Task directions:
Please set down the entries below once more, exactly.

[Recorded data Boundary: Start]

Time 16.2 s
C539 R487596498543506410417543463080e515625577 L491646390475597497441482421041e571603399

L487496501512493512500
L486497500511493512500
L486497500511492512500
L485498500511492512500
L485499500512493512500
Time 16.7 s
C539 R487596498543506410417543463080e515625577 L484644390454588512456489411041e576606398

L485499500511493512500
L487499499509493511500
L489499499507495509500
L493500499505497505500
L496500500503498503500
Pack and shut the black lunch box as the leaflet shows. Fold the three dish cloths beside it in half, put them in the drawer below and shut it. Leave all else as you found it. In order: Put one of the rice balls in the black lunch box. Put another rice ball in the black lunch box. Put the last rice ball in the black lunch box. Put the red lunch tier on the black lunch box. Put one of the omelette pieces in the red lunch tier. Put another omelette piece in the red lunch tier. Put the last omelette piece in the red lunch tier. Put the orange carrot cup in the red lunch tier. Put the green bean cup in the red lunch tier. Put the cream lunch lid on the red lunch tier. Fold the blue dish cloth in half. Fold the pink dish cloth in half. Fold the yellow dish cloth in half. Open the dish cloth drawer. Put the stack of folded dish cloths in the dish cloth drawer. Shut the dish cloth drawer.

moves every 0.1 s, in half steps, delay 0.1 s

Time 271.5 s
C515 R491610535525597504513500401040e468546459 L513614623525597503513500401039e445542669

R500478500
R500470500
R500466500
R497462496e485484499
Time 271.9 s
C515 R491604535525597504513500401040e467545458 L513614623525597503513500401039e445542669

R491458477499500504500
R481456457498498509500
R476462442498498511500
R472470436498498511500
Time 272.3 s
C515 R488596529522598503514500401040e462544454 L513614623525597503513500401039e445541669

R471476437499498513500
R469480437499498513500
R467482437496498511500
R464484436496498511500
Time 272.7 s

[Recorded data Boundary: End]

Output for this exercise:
Time 16.2 s
C539 R487596498543506410417543463080e515625577 L491646390475597497441482421041e571603399

L487496501512493512500
L486497500511493512500
L486497500511492512500
L485498500511492512500
L485499500512493512500
Time 16.7 s
C539 R487596498543506410417543463080e515625577 L484644390454588512456489411041e576606398

L485499500511493512500
L487499499509493511500
L489499499507495509500
L493500499505497505500
L496500500503498503500
Pack and shut the black lunch box as the leaflet shows. Fold the three dish cloths beside it in half, put them in the drawer below and shut it. Leave all else as you found it. In order: Put one of the rice balls in the black lunch box. Put another rice ball in the black lunch box. Put the last rice ball in the black lunch box. Put the red lunch tier on the black lunch box. Put one of the omelette pieces in the red lunch tier. Put another omelette piece in the red lunch tier. Put the last omelette piece in the red lunch tier. Put the orange carrot cup in the red lunch tier. Put the green bean cup in the red lunch tier. Put the cream lunch lid on the red lunch tier. Fold the blue dish cloth in half. Fold the pink dish cloth in half. Fold the yellow dish cloth in half. Open the dish cloth drawer. Put the stack of folded dish cloths in the dish cloth drawer. Shut the dish cloth drawer.

moves every 0.1 s, in half steps, delay 0.1 s

Time 271.5 s
C515 R491610535525597504513500401040e468546459 L513614623525597503513500401039e445542669

R500478500
R500470500
R500466500
R497462496e485484499
Time 271.9 s
C515 R491604535525597504513500401040e467545458 L513614623525597503513500401039e445542669

R491458477499500504500
R481456457498498509500
R476462442498498511500
R472470436498498511500
Time 272.3 s
C515 R488596529522598503514500401040e462544454 L513614623525597503513500401039e445541669

R471476437499498513500
R469480437499498513500
R467482437496498511500
R464484436496498511500
Time 272.7 s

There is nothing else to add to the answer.